AC susceptibility and electrical properties of rare-earth- and alkali metal-substituted (Tl0.7M0.3)Sr2CaCu2O7 with M = Er, Gd, La, Na, K and Rb

  • Ilhamsyah Putra Abu Bakar
  • K. Muhammad-Aizat
  • J. Nur-Akasyah
  • M. S. Mohd-Syahmi
  • Nurul Raihan Mohd Suib
  • W. S. Chiu
  • R. Abd-ShukorEmail author
Article

Abstract

The effects of rare-earth elements M = Er, Gd and La, and alkali metals M = Na, K and Rb substitution on (Tl0.7M0.3)Sr2CaCu2O7 (Tl-1212) are reported. The rare-earth elements were chosen by considering the ionic radius, i.e., from the smallest (Er+3) to the largest (La+3) ion. The samples were prepared via the solid-state reaction method. X-ray diffraction patterns showed the presence of major Tl-1212 and minor Tl-1201 and Ca0.3Sr0.7CuO2 phase in almost all samples. The resistance versus temperature curves for the rare-earth-substituted samples showed onset temperature between 87 and 90 K and zero resistance temperature between 69 and 81 K. Alkali metal substitutions exhibited Tl-1212 phase but showed no superconducting transition although the electrical resistivity was much lower than the rare-earth-substituted samples.
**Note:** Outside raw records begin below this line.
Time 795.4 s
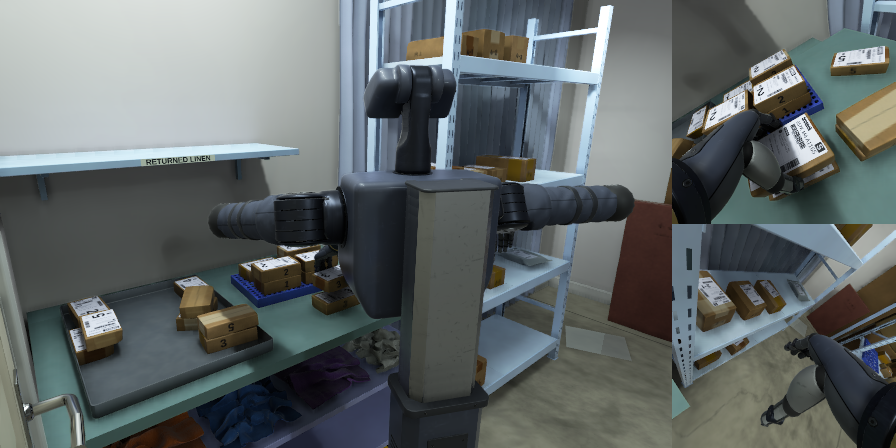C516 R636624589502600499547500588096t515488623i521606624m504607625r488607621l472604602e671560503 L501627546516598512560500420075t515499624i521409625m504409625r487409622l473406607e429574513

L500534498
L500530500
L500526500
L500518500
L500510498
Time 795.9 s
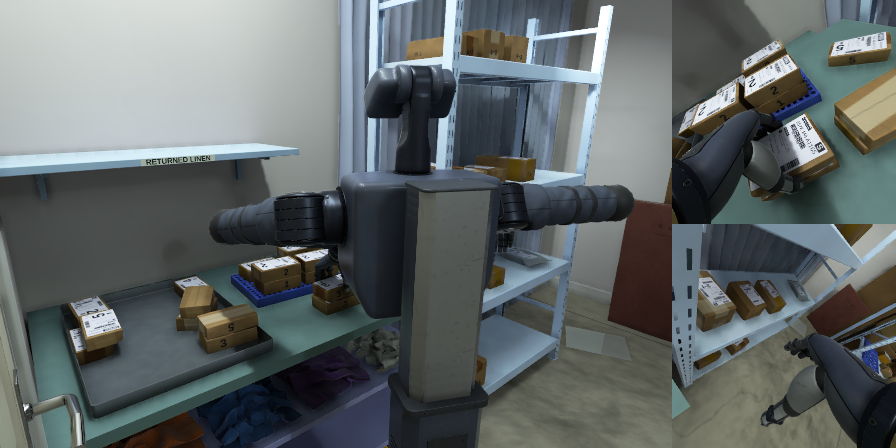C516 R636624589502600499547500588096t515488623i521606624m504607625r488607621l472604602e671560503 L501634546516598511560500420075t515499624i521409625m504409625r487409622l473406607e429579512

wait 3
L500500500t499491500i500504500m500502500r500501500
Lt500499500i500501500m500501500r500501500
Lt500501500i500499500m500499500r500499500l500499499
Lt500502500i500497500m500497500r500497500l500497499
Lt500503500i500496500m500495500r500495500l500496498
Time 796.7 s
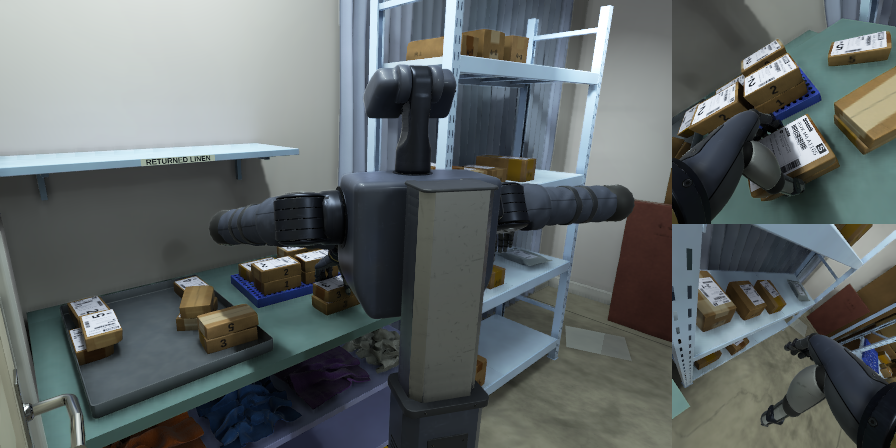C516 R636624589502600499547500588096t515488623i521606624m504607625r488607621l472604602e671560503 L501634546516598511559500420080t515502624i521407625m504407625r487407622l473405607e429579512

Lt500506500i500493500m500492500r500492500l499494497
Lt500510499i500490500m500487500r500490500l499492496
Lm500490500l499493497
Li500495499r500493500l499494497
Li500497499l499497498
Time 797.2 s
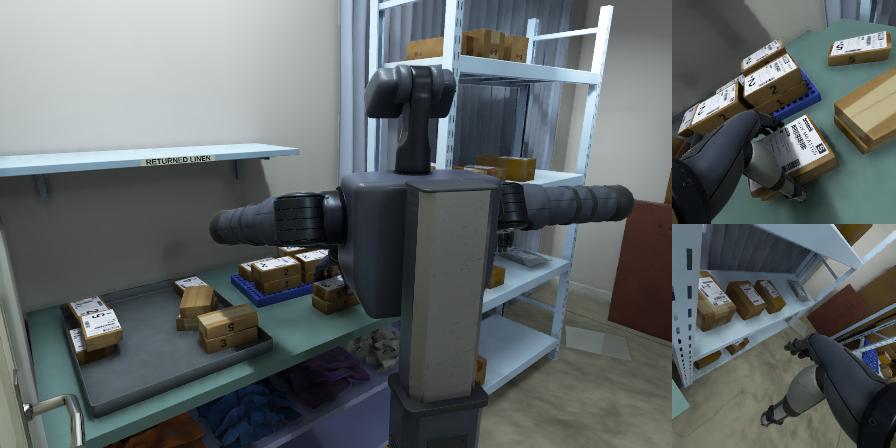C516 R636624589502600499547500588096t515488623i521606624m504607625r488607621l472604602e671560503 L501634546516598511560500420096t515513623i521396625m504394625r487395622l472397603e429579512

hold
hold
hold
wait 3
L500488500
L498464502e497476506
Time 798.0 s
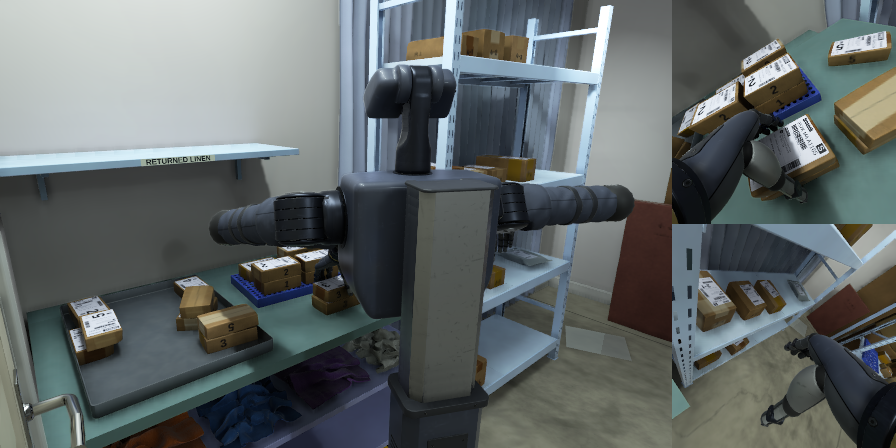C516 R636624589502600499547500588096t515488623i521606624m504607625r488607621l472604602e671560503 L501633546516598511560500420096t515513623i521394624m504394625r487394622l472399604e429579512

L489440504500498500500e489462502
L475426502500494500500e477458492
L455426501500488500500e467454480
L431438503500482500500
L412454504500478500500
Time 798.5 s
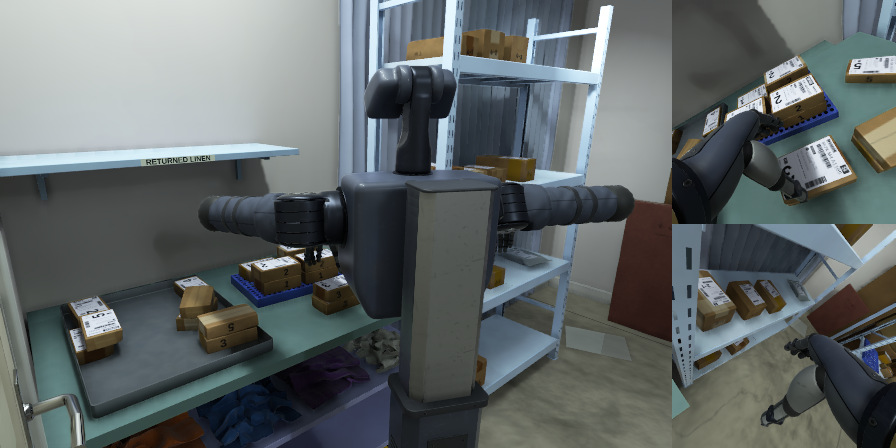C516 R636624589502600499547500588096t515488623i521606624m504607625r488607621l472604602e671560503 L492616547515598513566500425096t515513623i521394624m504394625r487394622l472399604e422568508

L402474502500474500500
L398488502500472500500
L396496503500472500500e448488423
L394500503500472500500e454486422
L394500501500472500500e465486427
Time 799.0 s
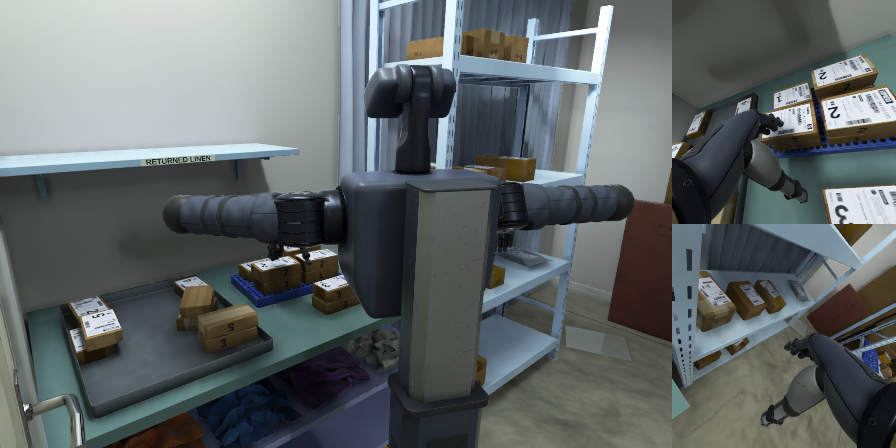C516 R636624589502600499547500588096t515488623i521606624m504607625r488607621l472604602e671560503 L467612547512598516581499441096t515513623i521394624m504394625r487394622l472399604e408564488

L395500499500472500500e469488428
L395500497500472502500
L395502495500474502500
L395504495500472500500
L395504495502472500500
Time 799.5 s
AC susceptibility measurement showed superconducting transition T, between 59 and 80 K for the rare-earth element-substituted samples. The average grain size, the transition temperature, T and the peak temperature Tp of the imaginary part of the susceptibility χ″ decreased as the ionic radius of the rare earths was reduced.

Notes

Acknowledgements

This research was supported by the Ministry of Higher Education of Malaysia under grant no. FRGS/1/2017/STG02/UKM/01/1.

Compliance with ethical standards

Conflict of interest

All authors declare no conflict of interest regarding this paper.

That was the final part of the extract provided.